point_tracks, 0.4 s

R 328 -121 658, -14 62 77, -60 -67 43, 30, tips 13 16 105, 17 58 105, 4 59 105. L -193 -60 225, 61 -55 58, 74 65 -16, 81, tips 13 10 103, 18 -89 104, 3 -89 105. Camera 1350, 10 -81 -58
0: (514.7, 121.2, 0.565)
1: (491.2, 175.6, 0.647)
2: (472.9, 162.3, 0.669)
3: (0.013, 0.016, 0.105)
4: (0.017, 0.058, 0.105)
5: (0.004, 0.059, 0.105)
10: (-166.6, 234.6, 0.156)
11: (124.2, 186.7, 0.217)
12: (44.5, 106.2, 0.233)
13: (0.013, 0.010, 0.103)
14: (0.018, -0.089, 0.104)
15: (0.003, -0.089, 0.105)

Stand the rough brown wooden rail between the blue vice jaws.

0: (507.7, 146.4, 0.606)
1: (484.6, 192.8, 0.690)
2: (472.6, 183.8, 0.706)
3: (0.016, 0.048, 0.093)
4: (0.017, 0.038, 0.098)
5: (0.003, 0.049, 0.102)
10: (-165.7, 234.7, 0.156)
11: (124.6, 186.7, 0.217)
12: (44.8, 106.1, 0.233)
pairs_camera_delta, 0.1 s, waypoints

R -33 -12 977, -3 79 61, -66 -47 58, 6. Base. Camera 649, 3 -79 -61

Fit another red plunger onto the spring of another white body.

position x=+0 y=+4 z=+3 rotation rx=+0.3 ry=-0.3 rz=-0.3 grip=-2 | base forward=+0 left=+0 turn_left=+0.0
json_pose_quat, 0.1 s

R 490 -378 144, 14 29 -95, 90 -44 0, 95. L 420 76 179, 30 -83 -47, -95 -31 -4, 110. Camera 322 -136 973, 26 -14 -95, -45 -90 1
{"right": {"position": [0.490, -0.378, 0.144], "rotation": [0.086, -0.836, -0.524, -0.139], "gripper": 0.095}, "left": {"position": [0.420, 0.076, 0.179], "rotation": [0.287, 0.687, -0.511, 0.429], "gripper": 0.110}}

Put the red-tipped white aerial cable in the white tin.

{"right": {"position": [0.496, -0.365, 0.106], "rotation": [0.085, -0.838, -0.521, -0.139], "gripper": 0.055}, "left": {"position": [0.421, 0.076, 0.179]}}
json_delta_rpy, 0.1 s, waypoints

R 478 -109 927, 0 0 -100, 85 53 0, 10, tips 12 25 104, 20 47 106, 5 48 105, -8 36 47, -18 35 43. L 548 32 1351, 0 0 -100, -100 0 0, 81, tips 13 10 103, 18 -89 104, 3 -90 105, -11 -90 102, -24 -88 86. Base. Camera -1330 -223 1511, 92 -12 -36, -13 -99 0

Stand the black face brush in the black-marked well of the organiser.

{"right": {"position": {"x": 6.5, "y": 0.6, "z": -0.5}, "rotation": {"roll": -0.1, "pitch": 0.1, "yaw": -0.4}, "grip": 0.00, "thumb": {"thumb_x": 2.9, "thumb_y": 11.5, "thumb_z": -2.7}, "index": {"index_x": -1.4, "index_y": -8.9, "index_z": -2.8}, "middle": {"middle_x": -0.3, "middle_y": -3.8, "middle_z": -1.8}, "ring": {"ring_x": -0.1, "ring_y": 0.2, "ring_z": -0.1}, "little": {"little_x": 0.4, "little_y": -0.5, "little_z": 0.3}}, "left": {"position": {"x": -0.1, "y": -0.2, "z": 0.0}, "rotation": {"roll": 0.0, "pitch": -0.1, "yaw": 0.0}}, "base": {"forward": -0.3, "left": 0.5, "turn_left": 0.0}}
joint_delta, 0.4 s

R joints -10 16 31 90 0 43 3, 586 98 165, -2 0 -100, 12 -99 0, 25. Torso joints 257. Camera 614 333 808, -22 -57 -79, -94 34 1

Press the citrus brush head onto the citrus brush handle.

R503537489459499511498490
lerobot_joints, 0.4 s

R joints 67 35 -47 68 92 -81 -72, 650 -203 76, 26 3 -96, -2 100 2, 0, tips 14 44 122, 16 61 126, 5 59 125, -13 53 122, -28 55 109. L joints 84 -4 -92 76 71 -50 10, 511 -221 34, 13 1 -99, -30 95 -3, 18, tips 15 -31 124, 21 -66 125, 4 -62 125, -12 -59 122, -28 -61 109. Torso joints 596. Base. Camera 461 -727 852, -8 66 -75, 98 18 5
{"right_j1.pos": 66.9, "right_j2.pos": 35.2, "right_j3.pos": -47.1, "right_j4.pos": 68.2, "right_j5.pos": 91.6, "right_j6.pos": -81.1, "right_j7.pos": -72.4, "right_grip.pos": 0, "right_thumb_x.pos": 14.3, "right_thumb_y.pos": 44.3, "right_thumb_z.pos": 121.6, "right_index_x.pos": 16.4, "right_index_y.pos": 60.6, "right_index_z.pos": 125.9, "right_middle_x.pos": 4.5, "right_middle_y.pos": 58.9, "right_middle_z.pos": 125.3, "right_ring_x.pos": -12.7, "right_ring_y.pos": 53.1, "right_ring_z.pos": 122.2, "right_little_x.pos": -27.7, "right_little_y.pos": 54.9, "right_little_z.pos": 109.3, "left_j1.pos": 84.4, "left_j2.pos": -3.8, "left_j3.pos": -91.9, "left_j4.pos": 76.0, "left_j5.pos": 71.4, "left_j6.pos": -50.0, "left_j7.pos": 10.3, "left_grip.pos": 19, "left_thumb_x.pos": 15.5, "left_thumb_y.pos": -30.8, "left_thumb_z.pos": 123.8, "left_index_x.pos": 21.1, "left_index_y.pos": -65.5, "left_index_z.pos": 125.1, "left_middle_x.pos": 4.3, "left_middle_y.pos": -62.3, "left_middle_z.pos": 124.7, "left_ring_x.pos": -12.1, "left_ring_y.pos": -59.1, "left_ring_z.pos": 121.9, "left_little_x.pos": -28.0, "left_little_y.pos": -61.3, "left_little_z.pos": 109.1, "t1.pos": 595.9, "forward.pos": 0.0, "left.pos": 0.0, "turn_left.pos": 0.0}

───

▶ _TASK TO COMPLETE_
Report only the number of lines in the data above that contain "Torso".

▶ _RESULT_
2